Tony and I took over publishing the Patea & Waverley Press in 1998. We had both worked in the printing industry in Auckland and it suited us. Over time it became more digital, so Tony’s training in Hand Typography wasn’t useful any longer. His health deteriorated and, for the last 4 years or so, the paper has rested solidly on my shoulders. Something I had always loved began to feel like a burden. The paper has a new publisher, and I am enjoying not organising my life around deadlines.

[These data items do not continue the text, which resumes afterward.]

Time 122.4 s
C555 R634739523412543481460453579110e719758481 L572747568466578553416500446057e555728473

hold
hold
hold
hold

I’ve done a lot of art journaling lately. Some of it is downloading my head onto paper, pouring out the thoughts, and some of it is just about moving my hands – playing with paint, paper and colour. Today I finished a small Dylusions journal which meant decorating the cover before it goes on the bookcase. It’s a mix of paint, ink, magazine collage, Dylusions dycuts and quotes.

It’s an arty sign

About 4 years ago I did a few sessions of counselling to get my head around some stuff. We also worked on me sleeping better, without huge success. We identified three things I wanted to achieve in the counselling; she said 3 is about the max you can do at any one time. One of the words we settled on was content; not content as in “no growth needed” but content to let the process work and accept life as it happens. There were a lot of very good reasons why that was needed.

And, full circle, the same thing applies now. There’s a lot of change happening in my life, and I can’t control much of it. It’s important I feel content with life regardless.

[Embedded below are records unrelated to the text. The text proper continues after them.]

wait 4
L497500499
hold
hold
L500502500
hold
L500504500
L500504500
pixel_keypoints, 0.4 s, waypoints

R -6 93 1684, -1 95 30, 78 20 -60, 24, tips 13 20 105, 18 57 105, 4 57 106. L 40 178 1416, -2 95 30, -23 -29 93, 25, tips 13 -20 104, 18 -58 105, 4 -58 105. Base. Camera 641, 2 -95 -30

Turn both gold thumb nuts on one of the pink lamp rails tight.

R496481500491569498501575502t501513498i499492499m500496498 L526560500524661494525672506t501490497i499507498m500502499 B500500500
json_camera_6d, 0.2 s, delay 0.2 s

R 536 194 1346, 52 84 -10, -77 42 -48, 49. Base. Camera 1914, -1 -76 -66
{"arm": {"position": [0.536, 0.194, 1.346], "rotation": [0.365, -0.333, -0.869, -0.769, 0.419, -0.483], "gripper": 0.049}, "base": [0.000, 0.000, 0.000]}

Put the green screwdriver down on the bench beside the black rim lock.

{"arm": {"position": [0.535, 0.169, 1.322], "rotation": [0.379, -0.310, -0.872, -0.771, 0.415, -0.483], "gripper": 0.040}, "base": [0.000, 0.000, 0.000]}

I’m inspired by Claire Stead‘s art and have just got her new release from Funky Fossil through Natalie May Scrapbooking in Australia. I got some clear text stamps and her collage paper. I was working in my 6×6 Dina Wakley kraft journal, one of my favs, this morning and flicked through the collage paper book and there it was — “I am content”. The universe wants me to know it will be ok!

Storing all my paper

I’ve just started the 2023 #100daysofcollage with Froyle Art. Last year I ended up doing 163 collages. This year? Who knows, but I’m excited to get started.

I have a lot of paper, and storing it so it’s manageable & findable is a mission. I have a large drawer of full,page sized gelli prints. I have manila folders of images cut out of old books and magazines, sorted into religious icons, people, architecture and other.

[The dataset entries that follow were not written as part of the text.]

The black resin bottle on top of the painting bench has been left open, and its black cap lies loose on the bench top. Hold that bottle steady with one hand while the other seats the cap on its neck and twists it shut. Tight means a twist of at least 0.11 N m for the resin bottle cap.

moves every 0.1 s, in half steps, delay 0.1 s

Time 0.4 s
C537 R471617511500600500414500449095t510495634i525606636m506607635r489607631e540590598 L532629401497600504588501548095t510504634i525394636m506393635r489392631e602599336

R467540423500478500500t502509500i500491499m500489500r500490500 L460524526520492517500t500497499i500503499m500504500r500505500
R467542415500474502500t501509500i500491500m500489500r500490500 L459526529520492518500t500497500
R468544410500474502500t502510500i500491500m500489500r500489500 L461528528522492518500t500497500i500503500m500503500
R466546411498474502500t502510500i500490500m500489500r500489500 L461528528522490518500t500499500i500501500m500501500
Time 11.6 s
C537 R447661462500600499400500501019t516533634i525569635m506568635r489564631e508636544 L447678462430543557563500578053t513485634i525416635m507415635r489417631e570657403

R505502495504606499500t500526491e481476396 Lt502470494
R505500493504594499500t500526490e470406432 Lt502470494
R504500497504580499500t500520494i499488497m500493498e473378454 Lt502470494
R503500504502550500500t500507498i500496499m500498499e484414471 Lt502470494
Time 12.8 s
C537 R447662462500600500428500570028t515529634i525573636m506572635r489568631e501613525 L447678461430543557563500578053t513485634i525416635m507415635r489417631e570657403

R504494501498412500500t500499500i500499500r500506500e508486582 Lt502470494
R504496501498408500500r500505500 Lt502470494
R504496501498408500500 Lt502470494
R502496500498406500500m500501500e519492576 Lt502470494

My paper scraps are sorted by colour into plastic envelopes and file boxes. As soon as I cut or tear into a full size gelli print, the remains go into the paper files. The colour sorting is ‘best guess’ based on the main colour of the print. It’s a loose system, but it works well enough for me.

Manila folders of cut out images, maps, book pages etc
Plastic folders with paper sorted by colour
Plastic folders of cut out images

As 2022 ends …

Once again, it’s been a couple of months since I blogged. It’s hard to know what to say much of the time, and there’s a lot I don’t share. Here are some highlights from the year:

  • Penny Kirk and I created a lot of art together and had a well supported exhibition at Left Bank Art Gallery in Greymouth. We’re working on our next exhibition already.
  • My nephew Rowan turned 50, which makes me feel old!
  • I got a bright pink bicycle and love it. Turns out I have terrible balance, but never mind.
  • I had a few visits to Alan on the West Coast. It’s a chance to relax, pat farm animals and make art.
  • I visited my sister Ailsa and family in Auckland, after a few false starts thanks to Covid. It was great to finally see their new home.
  • Speaking of Covid, we finally succumbed. I’m grateful for being vaxxed, which means I didn’t get particularly sick. I’m also grateful Sandra’s ridiculously overactive immune system looked after her.
  • I spent a few days in Hamner Springs & loved it. I want to go back when it’s not school holidays, because that was a bit of a mistake.
  • I love having two new knees. Life is just so much better when you can move without pain.

On a much less positive note, Tony’s not doing well and will be moving to Trinity Resthome in Hawera in mid-January. Trinity has hospital, palliative and dementia care, so can provide anything he needs. It means I can visit him in my lunch breaks, so he may be less sleepy.